The government is balancing two competing priorities: innovation and stability.

  • Ant serves as useful competition for state-owned financial institutions in terms of innovation and digitization
  • The government needs Ant’s distribution channels and technological infrastructure to implement its fiscal policies: for example, local governments using Ant’s Alipay product to issue economic stimulus coupons to local citizens during the pandemic.
  • But Ant’s financial products also present new and potentially dangerous levels of risk to the economy—which the government is trying to control with regulation and oversight.
  • For example: Zhao Cai Bao, a P2P lending platform launched by Ant in 2014, allowed users to buy corporate bonds and then sell them directly to other users on the platform as personal loans. The problem was that if the original corporate bond defaulted, the losses would cascade. This happened with Chinese telecom conglomerate Cosun in 2016 and a large number of individual investors suffered heavy losses. Zhao Cai Bao has since been shut down.

🔮 What to expect in the future from Ant

Ant is organized into three main lines of business: payments, digital finance, and technology services. Payments and digital finance are mature and established—but technology services is a new horizon of future revenue growth.

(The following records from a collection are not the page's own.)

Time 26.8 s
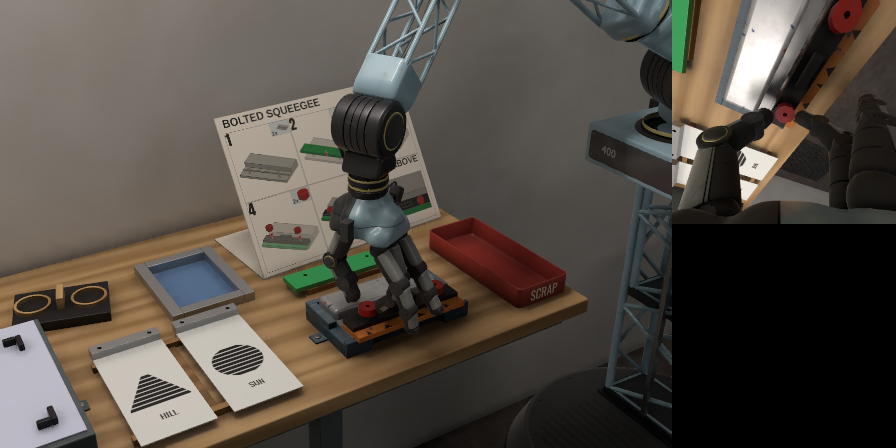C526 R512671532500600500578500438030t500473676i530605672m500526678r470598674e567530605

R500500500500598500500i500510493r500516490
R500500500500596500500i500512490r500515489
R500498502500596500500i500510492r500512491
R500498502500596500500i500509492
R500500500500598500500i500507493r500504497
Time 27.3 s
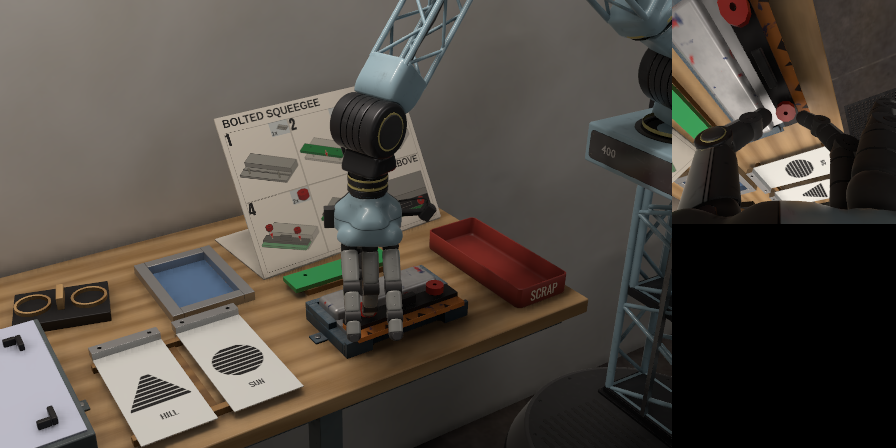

In their technology services division, Ant sells fintech infrastructure to legacy financial players who want to undergo “digital transformation” from traditional on-premise infrastructure to cloud computing. This means that Ant built so much technology infrastructure to support their own business they are now selling it to other, older players in the market. It’s very analogous to what Amazon has done with AWS. It also means they have a lot of room to grow.

The concept of Ant leading the way for a full-on modernization of the Chinese financial industry is also consistent with recent remarks made by Jack Ma, the founder and former executive chairman of Alibaba. In it he criticized traditional Chinese banking as backwards, siloed, and relationships-driven. Leveraging technology and big data was the only way forward, he said.